Spend a significant amount of time in the iOS app business, and chances are good that you'll hear "the HIG" thrown around. Short for Human Interface Guidelines, this Apple document is a wide-ranging attempt to outline best practices for app experience on the platform.

While the HIG does discuss general principles, the bulk of it is dedicated to guiding the usage of built-in containers and components—those found in apps like Mail, Contacts, Calendar, and Mobile Safari—and as such, it has become shorthand for a "standard" iOS user experience.

Bringing up the HIG in a group of app designers tends to invite strong reactions. Some treat it as gospel, while others think it's inflexible and outdated in light of UX developments on other mobile platforms. Some apps have largely abandoned the standard widgets and conventions defined in the HIG in favor of more unique, cutting-edge designs (something games have done almost from day one).

Philosophical debates aside, when it's time to design and build an iPhone or iPod Touch app, it's important to understand the practical options that are available. (I've chosen to leave the iPad for a later discussion, since it's a different beast from a UX standpoint).

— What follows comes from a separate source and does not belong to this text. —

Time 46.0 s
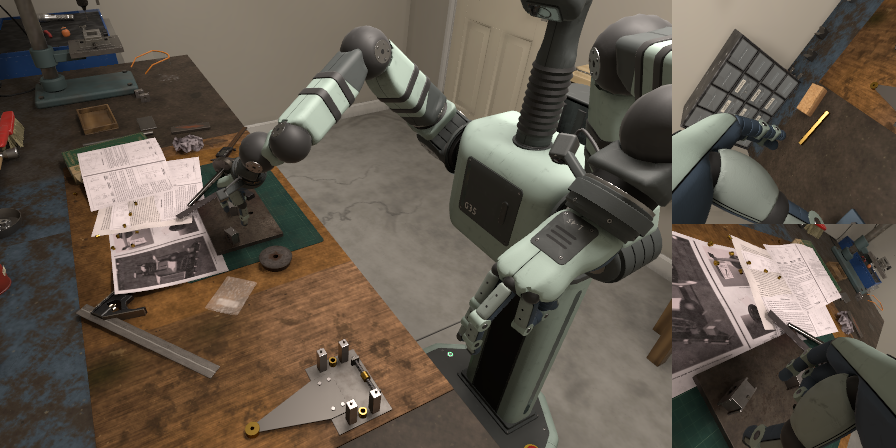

An app that departs wildly from the norms of the HIG is definitely one option, since many such apps appear in the store with good ratings. However, there are situations where you may want to create a more standard iPhone experience that leverages people's familiarity with iPhone conventions and platform UX work Apple has already done. There are plenty of successful, big-name apps in the store that largely stick to the HIG.

The HIG detractors are right about one thing, though: if you don't plan carefully, and just chain screens together with the ubiquitous "left-right push" pattern popularized on the original iPod, it's easy to wind up with an app that's rigidly linear or hierarchical, making it difficult for both you and your users to reassemble the pieces in different ways as new situations and needs arise.

On the other hand, if you take some care in your UX architecture and dig a bit deeper, old man HIG has a lot of potential life left in him. Here are four guidelines I've uncovered in the course of building iPhone apps (often by doing the wrong thing the first time) that will help you avoid painting yourself into a HIG corner.

Follow the Mental Model

Rather than letting HIG patterns (especially whichever ones you're most familiar with) dictate the organization of your app, do some work upfront to identify the concepts you'll be presenting and think about how they can be structured logically. Having a strong conceptual model will allow you to figure out where various HIG patterns make sense. Use those patterns to weave an experience that reinforces the development of a clear mental model in the minds your users.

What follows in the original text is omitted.